Another factor involved in generating test currents is distortion of the current waveform. Since circuit breakers are largely inductive, an applied voltage starting at a zero crossing will generate a high current transient, known as DC offset. This cannot be controlled with contactors, but newer test set designs use SCRs, which can be gated to turn on at or near the voltage peak, resulting in less DC offset and more repeatable readings.

CURRENT SENSING TECHNOLOGY

Circuit breaker testing requires the measurement of currents from less than one ampere to about 100,000 amperes. There are very few devices which can measure such a wide range of current to the required accuracy, which is in the order of 1%.

The most accurate current measurement device is probably the shunt, which is a precision resistor calibrated using DC, to accuracies of 0.1% or better. AC accuracy at line frequencies is likely to be nearly as good, but inductance may cause inaccuracies at higher frequencies. Shunts are readily available up to 10,000 amperes, and may be overloaded to ten or more times their rating for short periods of time as applicable to breaker testing. One limitation of the shunt is its low output voltage. A 10,000 ampere shunt will produce 100 millivolts at its rated current, but only one millivolt at 100 amperes. This means that a 1% error at 100 amperes represents only 10 microvolts, which may be very small in proportion to the several volts of common mode voltage, and hundreds of volts and thousands of amperes that are generated in the near vicinity of the measurement equipment. Another drawback to the shunt is its large power requirement, or burden. The 10,000 ampere shunt requires 1000 watts at its rated current, which is tolerable, but at 20,000 amperes this grows to 4000 watts, and at 100,000 amperes, 100,000 watts is consumed. Shunts are very useful for calibration purposes, but have limited use in practical AC high current test sets.

The traditional way to measure AC current at line frequencies is the iron core toroidal current transformer, or donut CT. This device has isolation, low burden, low cost, high output, and good accuracy. Its limitations are its limited useful range, and inability to measure DC components of the current waveform. Also, it is subject to saturation at high currents, with resultant waveform distortion, and non-linearity at lower currents due to required magnetization currents. A multi-tapped primary could be used for various current ranges, but this is unwieldy for a practical high current test set.

A popular alternative to iron-core CT's is the air-core CT, which may be configured as a toroid, a two-pronged fork, or other arrangement. A very simple CT of this type is an air-core inductor placed on or near the conductor of the current to be measured. The output of an air-core CT is a voltage, which is proportional to the differential (rate of change) of the current. This is relatively easily converted to read the actual current by performing an integration, which may be done with a resistor and a capacitor.
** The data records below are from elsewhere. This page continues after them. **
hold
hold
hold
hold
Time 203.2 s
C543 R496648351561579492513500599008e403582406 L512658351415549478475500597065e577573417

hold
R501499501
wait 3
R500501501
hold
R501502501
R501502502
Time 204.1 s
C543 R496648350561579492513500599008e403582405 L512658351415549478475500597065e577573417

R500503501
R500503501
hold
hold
A great advantage to the air-core CT is its wide operating range, demonstrated to be at least 1000 to 1, combined with its other qualities of low cost, low burden, wide frequency response, high isolation, and high output. Its chief limitation is its sensitivity to stray magnetic fields, making its placement around the conductor and within the test set critical.
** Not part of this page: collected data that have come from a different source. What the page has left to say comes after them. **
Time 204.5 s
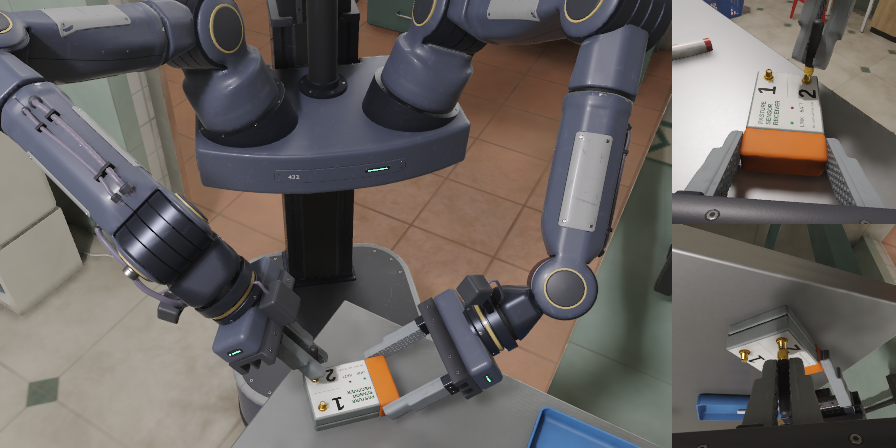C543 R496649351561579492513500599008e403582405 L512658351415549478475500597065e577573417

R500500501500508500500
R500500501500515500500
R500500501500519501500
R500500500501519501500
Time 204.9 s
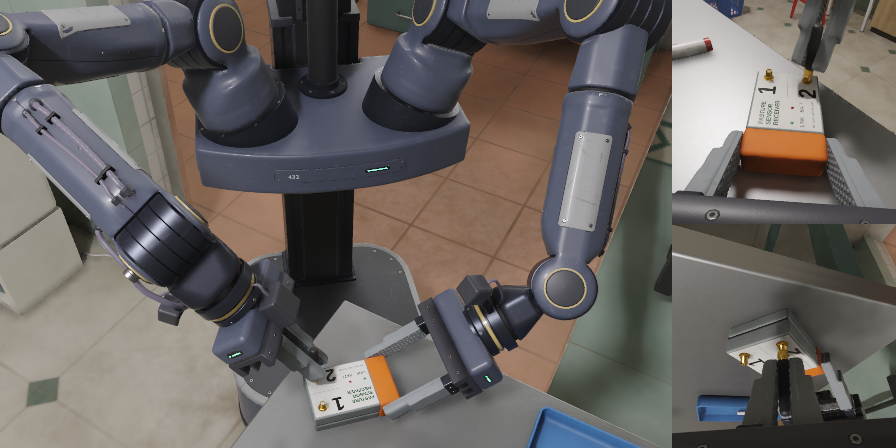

CURRENT AND TIME MEASUREMENT REQUIREMENTS

Most overcurrent protective devices operate on the true-RMS value of the applied current. Electromagnetic breakers operate on the strength of a magnetic field, and are generally rated to work on DC as well as AC. Highfrequency components are integrated out due to inductance and physical mass of the operating mechanism. Time-delay devices usually use heaters or mechanical dashpots, which operate on the force-generating or heating effect of the current, which is the definition of true-RMS. Thus, if the measuring circuitry can read the true-RMS value of the applied current waveform, inaccuracies caused by distortion would be minimized.

Circuit breakers are designed to conform to published time-current curves to an accuracy of about +/- 20%, which may apply to either current or time. In general, a circuit breaker is specified not to trip at its rated current value, and must trip at a current of perhaps 150% of its rating. This means that a 20 Ampere breaker may carry up to 29 Amperes forever, but must trip within several minutes at 30 Amperes. Time delay variations of 20% or more are usually reasonable, and are generally specified from about 200% to as much as 1200% of rating. At higher currents, breakers are expected to trip instantaneously, or with no intentional delay, which is typically no greater than 0.02 seconds, or about one cycle.
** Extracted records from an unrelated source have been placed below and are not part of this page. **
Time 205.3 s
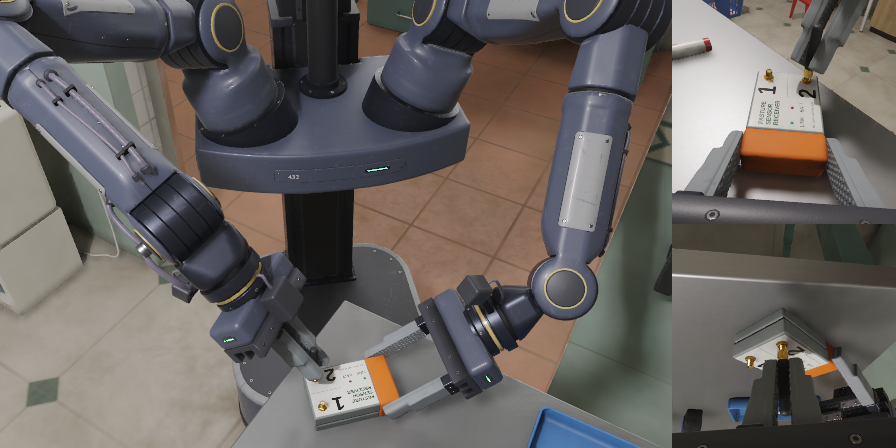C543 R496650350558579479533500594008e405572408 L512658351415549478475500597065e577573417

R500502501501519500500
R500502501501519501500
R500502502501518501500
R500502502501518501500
CURRENT MEASUREMENT TECHNOLOGY

The earliest high current measuring systems used iron vane analog meters in conjunction with iron core CT's. Pulse current of short duration was measured by using a pointer preset mechanism, which held the needle to the expected current. When the current pulse occurred, if the needle jumped, the preset amount of current was assumed to have been reached. Current measurement was very approximate, and timing was performed using electromechanical clocks, started at the time of initiation of output, and stopped when the breaker opened.

For reasons stated above, air-core CT's soon replaced the iron core transformers. The output of the CT first goes through a voltage divider, which selects an appropriate range. An integrator derives the true current signal, which is passed to a precision rectifier circuit. Its output is the absolute value of the input, and the RMS value is not changed. The average of this signal is then obtained by another integrator. Assuming a sinusoidal waveform, the RMS value may be calibrated as 1.1 times the average, but moderate distortion may cause errors of up to 10%.

This type of measurement is generally adequate for moderately distorted waveforms of sufficient duration to read a value visually, typically 1 second or longer. However, shorter duration pulses, even one cycle (0.0167 sec) or somewhat less, are encountered with some regularity in breaker testing.

Picture of Duffers Memory Ammeter

The "Duffers" Memory Ammeter, used in many EIL circuit breaker test sets, incorporated peak reading circuitry, and used blanking to reduce error from DC offset. It was soon replaced by the Accu-Amp, which used a true-RMS converter IC in conjunction with a fast-attack, slow decay circuit.

One method of pulse measurement is a peak reading meter, which reads the peak absolute value of the waveform. For pure sine waves, this is accurate, since the RMS value is simply 0.707 of the peak value. However, distortion can produce errors of up to 30%. Another problem is that, depending on the phase angle of the initial portion of the waveform, a "DC offset" is produced, due to circuit inductance, and could have a peak value as much as twice normal. It is possible to "blank out" a number of measurement cycles, but this is impractical for very short pulses approaching one cycle.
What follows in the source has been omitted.